APPRENDRE À PERDRE
Tous les évangiles reccueillent ce dicton qui est répété jusqu’à six fois: «Celui qui voudra sauver sa vie la perdra, mais celui qui la perdra à cause de moi la trouvera». Jésus ne parle pas d’un thème religieux, il explique à ses disciples quel est la véritable valeur de la vie.
Le dicton est exprimé d’une façon paradoxale et provocatrice. Il y a deux manières très différentes d’orienter sa vie: l’une mène au salut; et l’autre, à la damnation. Jésus invite tout le monde à suivre le chemin qui semble le plus dur et le moins attrayant, car c’est celui qui conduit l’être humain vers son salut définitif.
Le premier chemin consiste à s’accrocher à la vie en vivant exclusivement pour soi-même: faire de son propre «moi» la raison dernière et l’objectif suprême de l’existence. Cette façon de vivre, en cherchant toujours son propre gain ou son avantage, conduit l’être humain à la perdition.
Le deuxième chemin consiste à savoir perdre en vivant à la manière de Jésus, ouverts à l’objectif final du projet humanisant du Père: savoir renoncer à sa propre sécurité ou à son propre gain, en cherchant non seulement son propre bien mais aussi celui des autres. Cette manière généreuse de vivre conduit l’être humain à son salut.
Jésus parle à partir de sa foi en un Dieu sauveur, mais ses paroles constituent un avertissement grave qu’il adresse à tous. Quel avenir peut espérer une humanité divisée et brisée où les pouvoirs financiers cherchent leur propre bénéfice; les pays, leur propre bien-être; les individus, leur propre intérêt?
La logique qui dirige actuellement la marche du monde est irrationnelle. Nous tous, peuples et individus, nous sommes en train de tomber petit à petit dans l’esclavage du «toujours avoir davantage». Rien ne suffit pour nous sentir satisfaits. Pour bien vivre, il nous faut toujours plus de productivité, plus de consommation, plus de bien-être matériel, plus de pouvoir sur les autres.
Nous cherchons de manière insatiable le bien-être, mais ne sommes-nous pas en train de devenir inhumains?
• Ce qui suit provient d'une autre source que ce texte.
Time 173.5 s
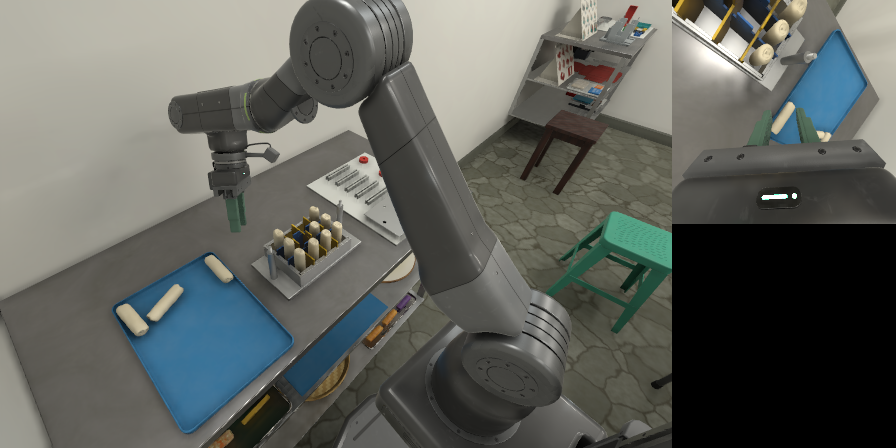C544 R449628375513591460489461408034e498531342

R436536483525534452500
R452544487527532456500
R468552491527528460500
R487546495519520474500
Nous voulons «progresser» de plus en plus, mais quel est ce genre de progrès qui nous conduit à abandonner dans la misère, dans la famine et dans la malnutrition des millions d’êtres humains? Combien d’années pourrons-nous jouir de notre bien-être en fermant nos frontières aux affamés et à ceux qui, fuyant tant de guerres, cherchent un refuge parmi nous?
Si nous, habitants des pays privilégiés, nous ne cherchons qu’à «sauver» notre niveau de bien-être, si nous ne voulons pas perdre notre puissance financière, nous ne franchirons jamais des pas vers une solidarité au niveau mondial. Ne nous trompons pas: pour sauver la vie humaine dans notre monde, il nous faut apprendre à perdre.